Chaudhary, Amit. 2020. “A Visual Survey of Data Augmentation in NLP.”
Gilardi, Fabrizio, Meysam Alizadeh, and Maël Kubli. 2023. “ChatGPT Outperforms Crowd Workers for Text-Annotation Tasks.” Proceedings of the National Academy of Sciences 120 (30): e2305016120.
Laurer, Moritz. 2024. “Synthetic Data: Save Money, Time and Carbon with Open Source.”
Qin, Chengwei, Aston Zhang, Zhuosheng Zhang, Jiaao Chen, Michihiro Yasunaga, and Diyi Yang. 2023. “Is ChatGPT a General-Purpose Natural Language Processing Task Solver?” arXiv Preprint arXiv:2302.06476.

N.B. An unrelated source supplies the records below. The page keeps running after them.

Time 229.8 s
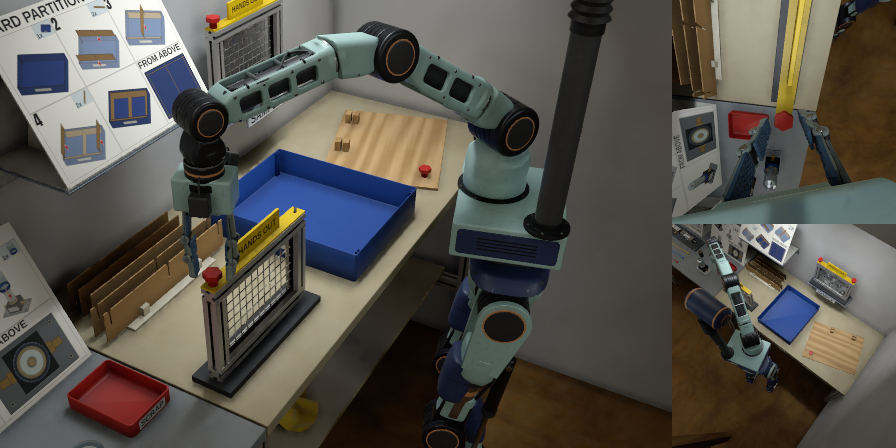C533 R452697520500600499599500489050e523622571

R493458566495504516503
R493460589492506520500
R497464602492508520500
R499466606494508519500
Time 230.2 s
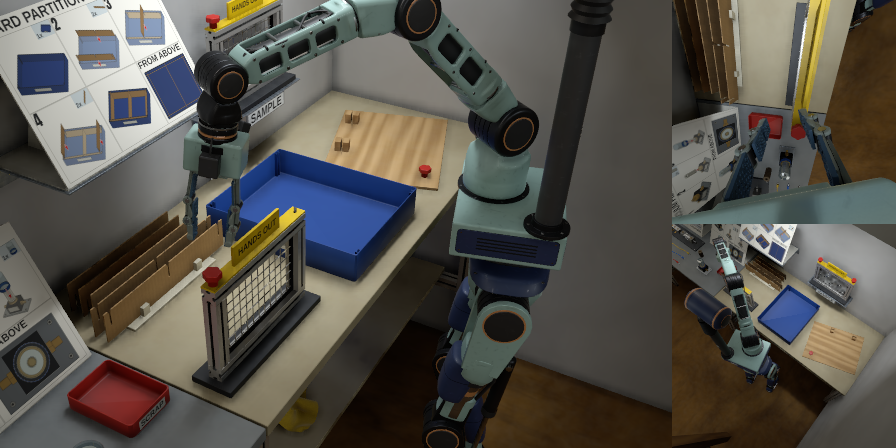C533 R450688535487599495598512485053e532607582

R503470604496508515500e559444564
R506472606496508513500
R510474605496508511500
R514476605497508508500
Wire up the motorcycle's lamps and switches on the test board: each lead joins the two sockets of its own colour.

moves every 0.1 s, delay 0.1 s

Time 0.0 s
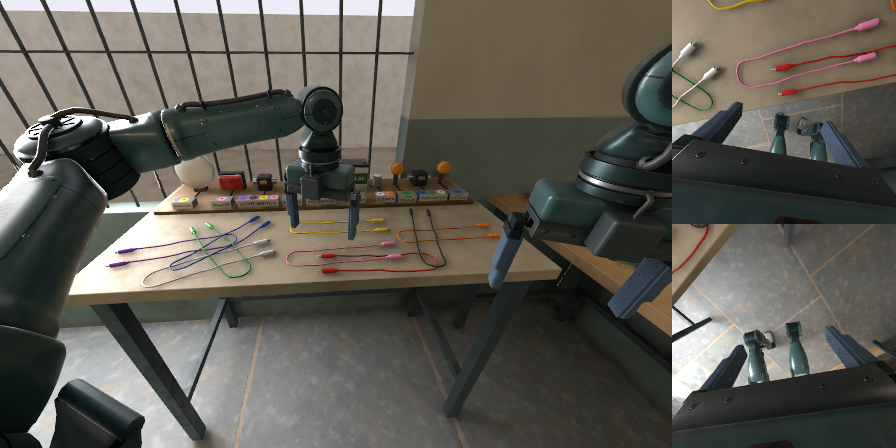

Simmering, Paul F, and Paavo Huoviala. 2023. “Large Language Models for Aspect-Based Sentiment Analysis.” arXiv Preprint arXiv:2310.18025.
Törnberg, Petter. 2023. “Chatgpt-4 Outperforms Experts and Crowd Workers in Annotating Political Twitter Messages with Zero-Shot Learning.” arXiv Preprint arXiv:2304.06588.
Wang, Shuhe, Xiaofei Sun, Xiaoya Li, Rongbin Ouyang, Fei Wu, Tianwei Zhang, Jiwei Li, and Guoyin Wang. 2023. “Gpt-Ner: Named Entity Recognition via Large Language Models.” arXiv Preprint arXiv:2304.10428.
Ziems, Caleb, Omar Shaikh, Zhehao Zhang, William Held, Jiaao Chen, and Diyi Yang. 2023. “Can Large Language Models Transform Computational Social Science?” Computational Linguistics, 1–53.